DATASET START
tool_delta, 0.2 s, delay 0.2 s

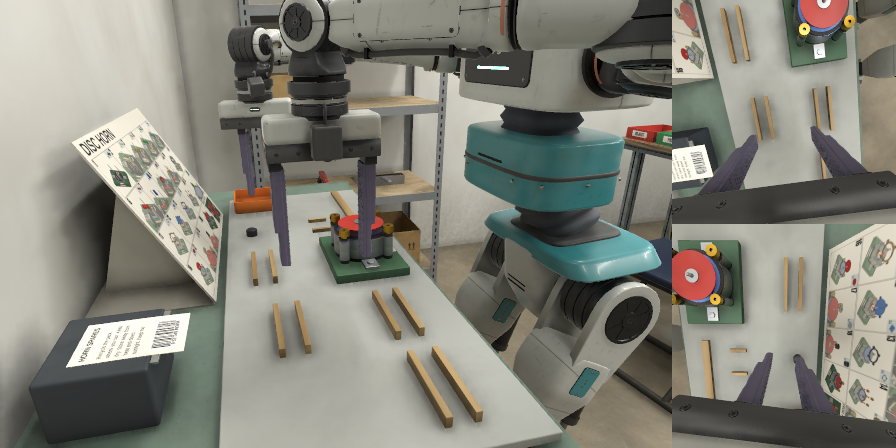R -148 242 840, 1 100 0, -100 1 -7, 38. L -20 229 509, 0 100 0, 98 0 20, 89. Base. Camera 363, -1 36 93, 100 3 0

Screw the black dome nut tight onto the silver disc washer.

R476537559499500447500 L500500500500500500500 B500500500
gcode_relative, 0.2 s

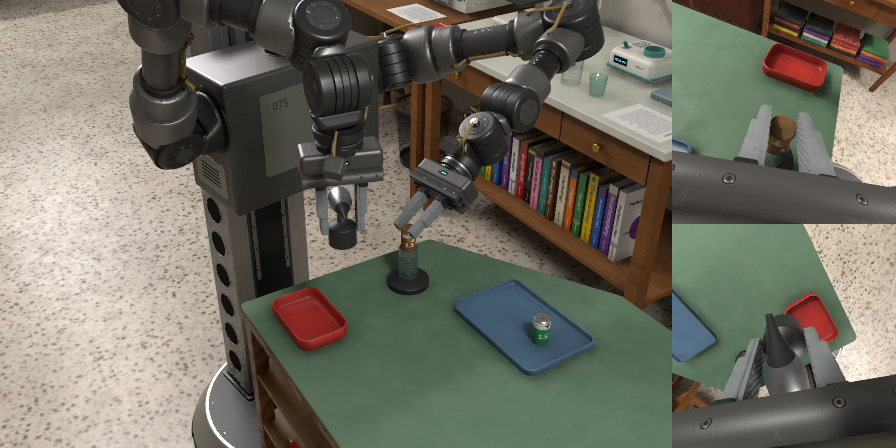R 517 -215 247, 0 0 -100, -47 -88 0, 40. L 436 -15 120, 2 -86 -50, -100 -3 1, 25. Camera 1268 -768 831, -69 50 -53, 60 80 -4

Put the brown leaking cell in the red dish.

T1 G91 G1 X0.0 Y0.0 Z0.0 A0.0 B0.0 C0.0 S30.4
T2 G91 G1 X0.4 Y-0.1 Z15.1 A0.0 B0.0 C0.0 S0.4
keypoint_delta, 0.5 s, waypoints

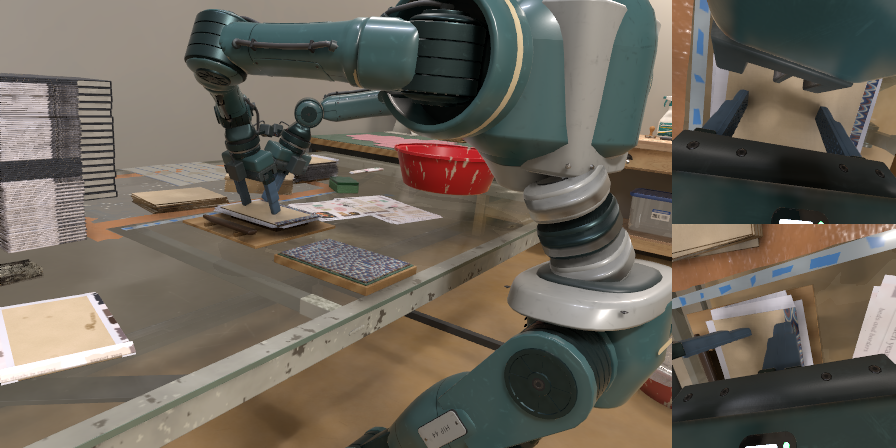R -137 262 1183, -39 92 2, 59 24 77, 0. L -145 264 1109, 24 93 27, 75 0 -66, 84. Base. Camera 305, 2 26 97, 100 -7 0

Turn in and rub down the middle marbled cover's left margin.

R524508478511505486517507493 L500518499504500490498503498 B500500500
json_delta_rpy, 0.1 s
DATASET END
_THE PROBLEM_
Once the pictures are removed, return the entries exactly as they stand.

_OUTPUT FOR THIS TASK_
tool_delta, 0.2 s, delay 0.2 s

R -148 242 840, 1 100 0, -100 1 -7, 38. L -20 229 509, 0 100 0, 98 0 20, 89. Base. Camera 363, -1 36 93, 100 3 0

Screw the black dome nut tight onto the silver disc washer.

R476537559499500447500 L500500500500500500500 B500500500
gcode_relative, 0.2 s

R 517 -215 247, 0 0 -100, -47 -88 0, 40. L 436 -15 120, 2 -86 -50, -100 -3 1, 25. Camera 1268 -768 831, -69 50 -53, 60 80 -4

Put the brown leaking cell in the red dish.

T1 G91 G1 X0.0 Y0.0 Z0.0 A0.0 B0.0 C0.0 S30.4
T2 G91 G1 X0.4 Y-0.1 Z15.1 A0.0 B0.0 C0.0 S0.4
keypoint_delta, 0.5 s, waypoints

R -137 262 1183, -39 92 2, 59 24 77, 0. L -145 264 1109, 24 93 27, 75 0 -66, 84. Base. Camera 305, 2 26 97, 100 -7 0

Turn in and rub down the middle marbled cover's left margin.

R524508478511505486517507493 L500518499504500490498503498 B500500500
json_delta_rpy, 0.1 s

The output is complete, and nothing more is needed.